Anmerkungen zur Zielbestimmung körper- und bewegungsorientierter Bildungsprozesse bei Jugendlichen
  • Gerd Hölter

Zusammenfassung

1926 fand in Düsseldorf unter dem Namen Gesolei eine Art ‚Bundesgartenschau‘ des Gesundheits- und Sozialwesens statt: mit über 7 Millionen Besuchern, Sonderzügen aus ganz Deutschland und einer enormen Resonanz in der Presse. Der Name Gesolei bringt GEsundheitspflege, SOzialfürsorge und LEIbesübungen als

„die drei Leitsterne, unter denen sich das deutsche Leben in der nächsten Zukunft abspielen muss“

zusammen (Gesolei 1927, 46).

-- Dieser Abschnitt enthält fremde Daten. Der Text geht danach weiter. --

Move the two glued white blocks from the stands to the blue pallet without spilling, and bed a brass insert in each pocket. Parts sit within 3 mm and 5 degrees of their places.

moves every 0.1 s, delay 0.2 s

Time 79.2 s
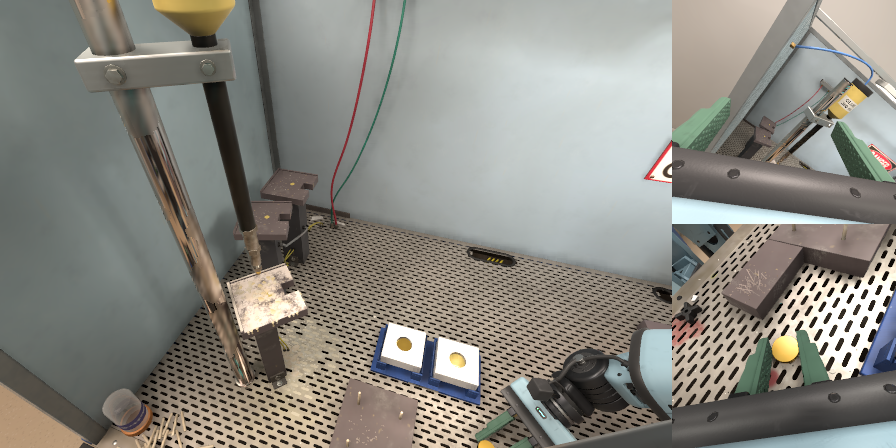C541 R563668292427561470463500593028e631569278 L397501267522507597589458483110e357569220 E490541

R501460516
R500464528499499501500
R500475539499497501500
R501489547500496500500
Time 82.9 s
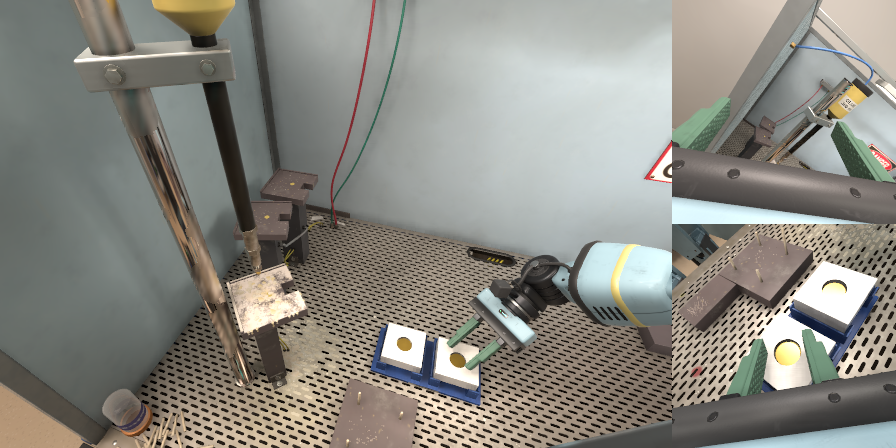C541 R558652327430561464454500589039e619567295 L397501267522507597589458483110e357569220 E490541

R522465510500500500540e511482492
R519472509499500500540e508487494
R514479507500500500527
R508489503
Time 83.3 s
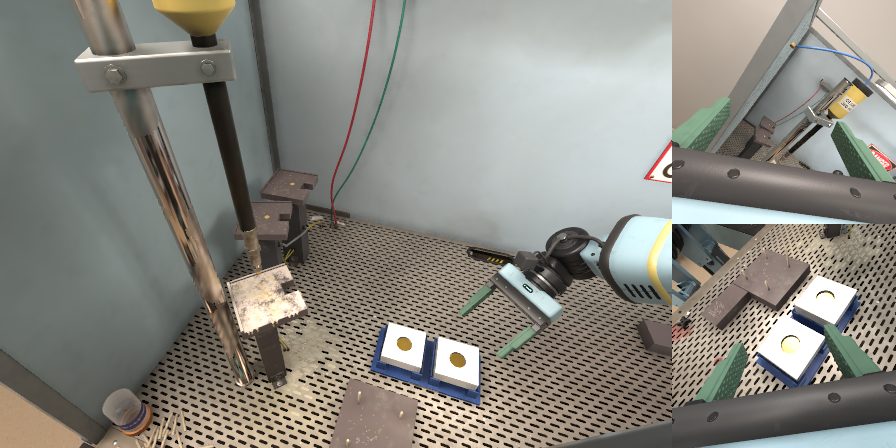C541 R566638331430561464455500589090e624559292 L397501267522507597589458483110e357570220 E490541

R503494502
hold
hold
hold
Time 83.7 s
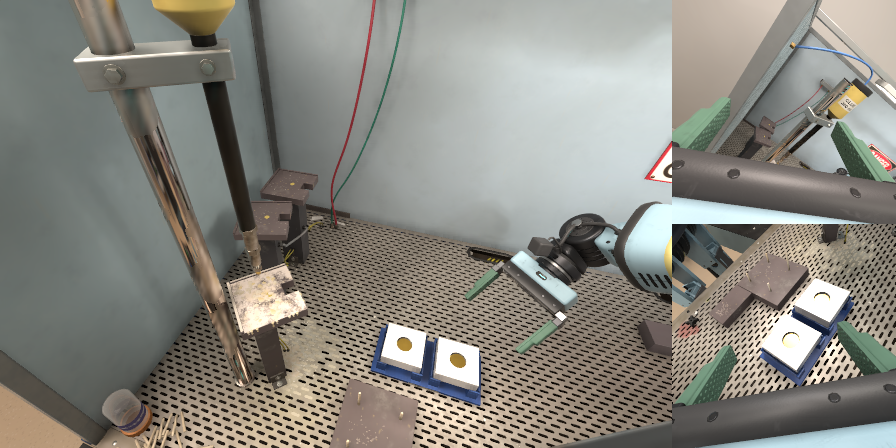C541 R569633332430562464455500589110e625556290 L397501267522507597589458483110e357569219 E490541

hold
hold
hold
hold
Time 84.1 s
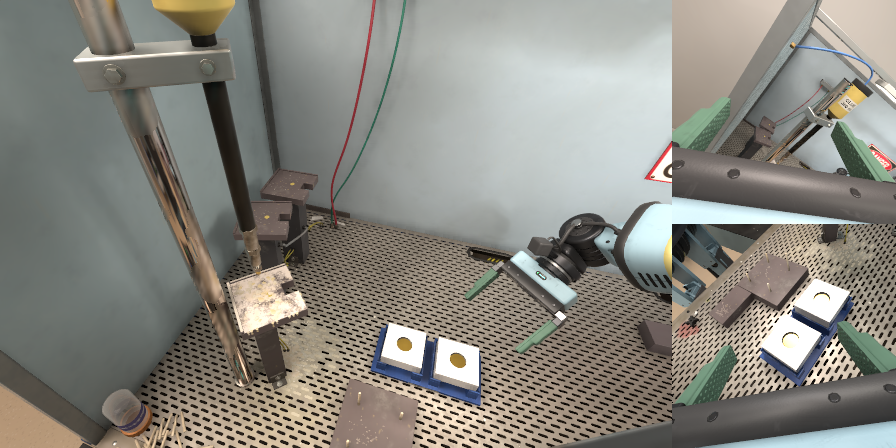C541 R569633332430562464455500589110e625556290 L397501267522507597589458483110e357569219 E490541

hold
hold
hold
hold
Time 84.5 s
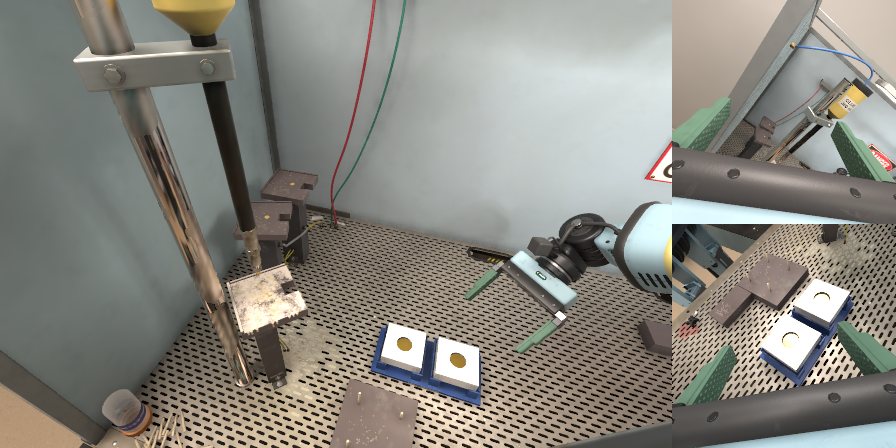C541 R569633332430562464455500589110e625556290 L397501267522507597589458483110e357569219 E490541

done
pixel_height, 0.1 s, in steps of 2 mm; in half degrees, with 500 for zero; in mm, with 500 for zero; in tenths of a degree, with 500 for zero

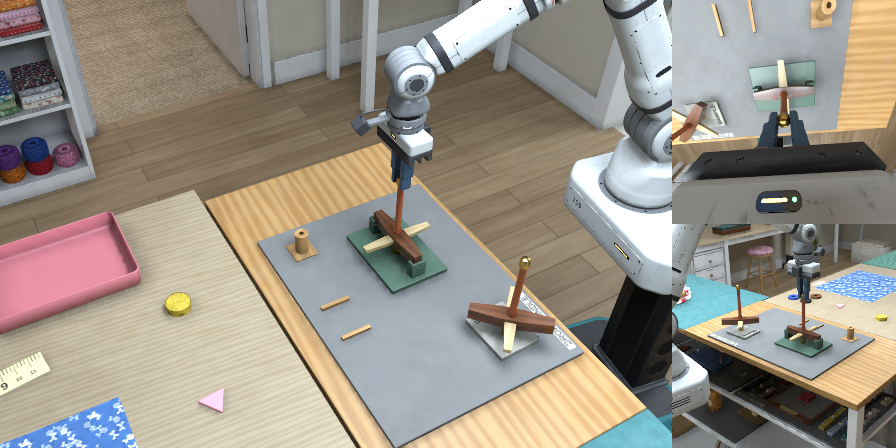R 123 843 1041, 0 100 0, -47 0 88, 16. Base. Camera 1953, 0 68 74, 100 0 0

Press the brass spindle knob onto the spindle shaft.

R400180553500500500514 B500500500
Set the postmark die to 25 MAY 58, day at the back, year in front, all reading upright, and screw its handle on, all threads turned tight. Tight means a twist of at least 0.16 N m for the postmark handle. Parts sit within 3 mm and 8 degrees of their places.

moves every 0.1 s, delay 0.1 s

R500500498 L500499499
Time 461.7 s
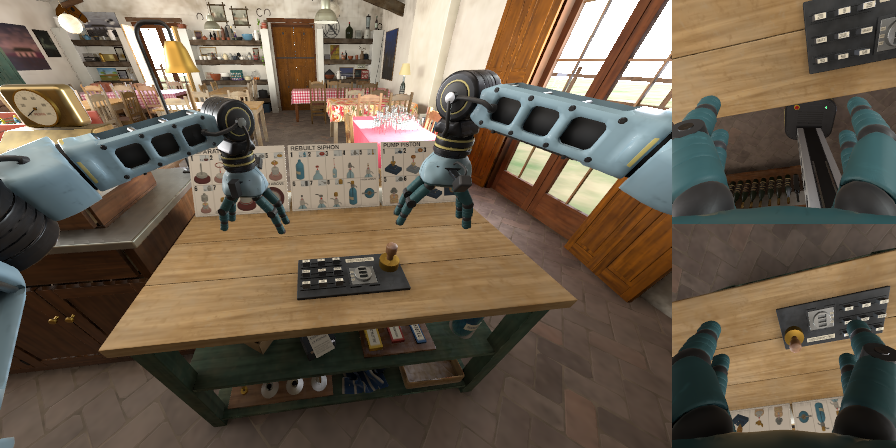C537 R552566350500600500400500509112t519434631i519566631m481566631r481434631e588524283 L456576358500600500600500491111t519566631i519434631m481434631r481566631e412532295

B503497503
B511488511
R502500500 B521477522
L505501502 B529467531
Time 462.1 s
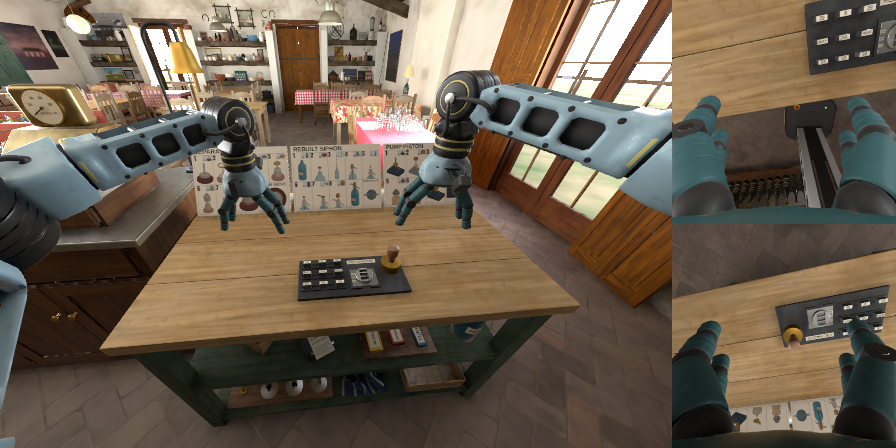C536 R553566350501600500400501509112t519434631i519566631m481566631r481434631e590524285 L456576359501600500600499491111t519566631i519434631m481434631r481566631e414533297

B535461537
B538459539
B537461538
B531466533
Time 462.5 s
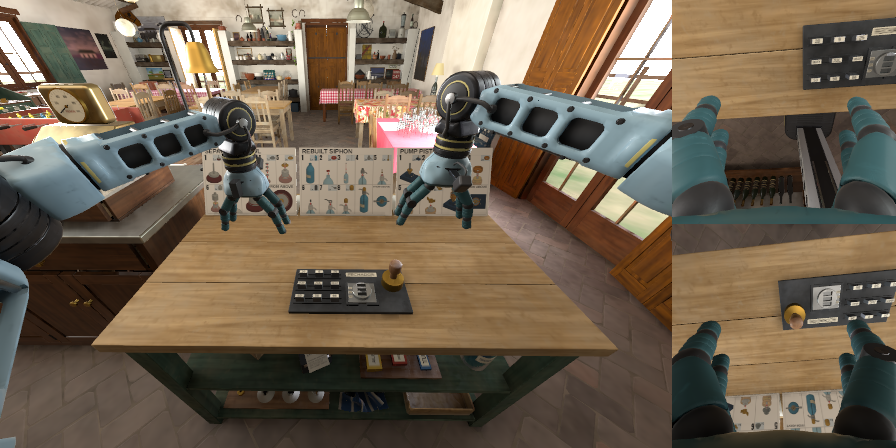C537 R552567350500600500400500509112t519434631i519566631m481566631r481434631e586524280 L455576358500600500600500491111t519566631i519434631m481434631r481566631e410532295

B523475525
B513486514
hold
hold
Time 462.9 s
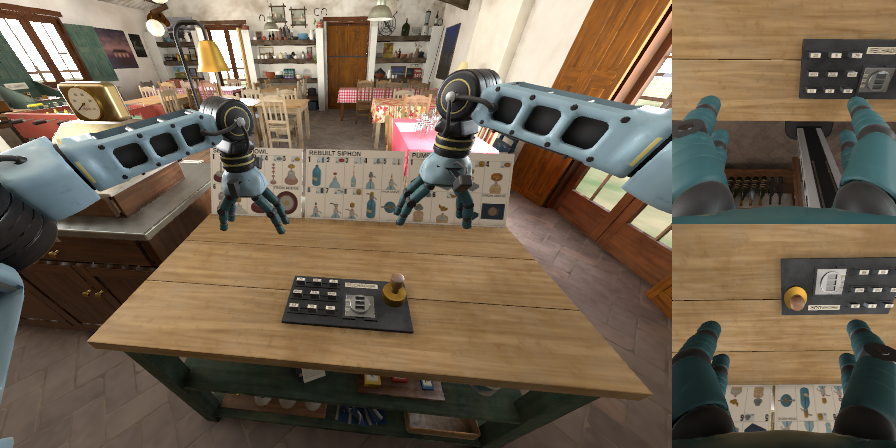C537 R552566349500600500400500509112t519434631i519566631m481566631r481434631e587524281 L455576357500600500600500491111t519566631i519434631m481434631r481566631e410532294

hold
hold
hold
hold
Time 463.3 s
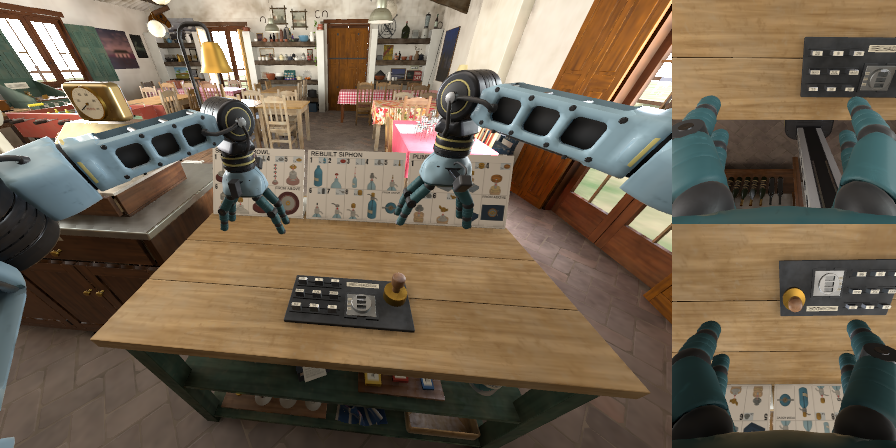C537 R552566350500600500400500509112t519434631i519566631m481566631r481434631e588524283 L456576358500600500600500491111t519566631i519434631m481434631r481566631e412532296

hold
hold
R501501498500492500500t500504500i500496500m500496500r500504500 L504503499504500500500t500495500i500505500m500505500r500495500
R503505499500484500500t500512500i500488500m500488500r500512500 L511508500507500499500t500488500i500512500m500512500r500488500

Zu einer ‚Hochzeit‘ der Lebensreformbewegung, die u.a. durch einen umfassenden Ganzheitsanspruch von der Ernährung über die Hausgestaltung bis zum Nacktturnen geprägt war, wurde Sozialarbeit eng mit pflegerischen und hygienischen Aspekten verknüpft. Leibesübungen, vor allem unterschiedliche Facetten der Gymnastik sowie Erlebnisse in der freien Natur als Vorläufer der Erlebnispädagogik, schienen in diesem Zusammenhang probate Mittel zur Beeinflussung eines gesundheitsförderlichen Lebensstils zu sein.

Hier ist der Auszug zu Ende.